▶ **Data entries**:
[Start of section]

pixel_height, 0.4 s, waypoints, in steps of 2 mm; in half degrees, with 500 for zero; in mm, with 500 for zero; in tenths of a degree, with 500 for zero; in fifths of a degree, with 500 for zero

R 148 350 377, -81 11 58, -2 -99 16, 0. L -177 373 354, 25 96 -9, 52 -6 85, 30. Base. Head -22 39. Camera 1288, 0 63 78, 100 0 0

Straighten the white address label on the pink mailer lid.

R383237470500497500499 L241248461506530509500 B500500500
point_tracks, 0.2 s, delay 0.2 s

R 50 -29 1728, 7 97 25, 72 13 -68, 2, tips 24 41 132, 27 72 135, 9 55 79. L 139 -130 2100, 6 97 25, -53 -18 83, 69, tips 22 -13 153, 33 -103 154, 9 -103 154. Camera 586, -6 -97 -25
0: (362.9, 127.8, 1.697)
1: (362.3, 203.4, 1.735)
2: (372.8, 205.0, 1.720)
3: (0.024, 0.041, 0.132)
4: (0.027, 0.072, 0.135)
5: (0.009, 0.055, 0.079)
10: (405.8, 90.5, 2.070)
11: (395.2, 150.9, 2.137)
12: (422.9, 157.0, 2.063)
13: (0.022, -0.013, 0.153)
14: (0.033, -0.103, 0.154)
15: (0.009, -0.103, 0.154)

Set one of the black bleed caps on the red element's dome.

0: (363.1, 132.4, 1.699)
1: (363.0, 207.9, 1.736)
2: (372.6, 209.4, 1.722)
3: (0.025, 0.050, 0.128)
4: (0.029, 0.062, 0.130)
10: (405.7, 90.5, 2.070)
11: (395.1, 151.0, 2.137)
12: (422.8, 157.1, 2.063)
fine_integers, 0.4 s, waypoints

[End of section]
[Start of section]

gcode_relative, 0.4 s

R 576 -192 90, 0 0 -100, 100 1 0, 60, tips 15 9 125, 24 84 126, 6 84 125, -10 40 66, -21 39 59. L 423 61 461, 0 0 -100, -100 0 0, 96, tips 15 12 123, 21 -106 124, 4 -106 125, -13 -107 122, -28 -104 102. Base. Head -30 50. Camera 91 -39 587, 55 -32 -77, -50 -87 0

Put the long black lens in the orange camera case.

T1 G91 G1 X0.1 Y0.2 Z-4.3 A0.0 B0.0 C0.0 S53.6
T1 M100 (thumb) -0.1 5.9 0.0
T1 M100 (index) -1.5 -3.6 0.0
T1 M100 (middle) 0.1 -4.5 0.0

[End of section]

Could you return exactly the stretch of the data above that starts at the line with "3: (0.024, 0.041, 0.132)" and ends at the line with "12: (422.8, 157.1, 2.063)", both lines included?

3: (0.024, 0.041, 0.132)
4: (0.027, 0.072, 0.135)
5: (0.009, 0.055, 0.079)
10: (405.8, 90.5, 2.070)
11: (395.2, 150.9, 2.137)
12: (422.9, 157.0, 2.063)
13: (0.022, -0.013, 0.153)
14: (0.033, -0.103, 0.154)
15: (0.009, -0.103, 0.154)

Set one of the black bleed caps on the red element's dome.

0: (363.1, 132.4, 1.699)
1: (363.0, 207.9, 1.736)
2: (372.6, 209.4, 1.722)
3: (0.025, 0.050, 0.128)
4: (0.029, 0.062, 0.130)
10: (405.7, 90.5, 2.070)
11: (395.1, 151.0, 2.137)
12: (422.8, 157.1, 2.063)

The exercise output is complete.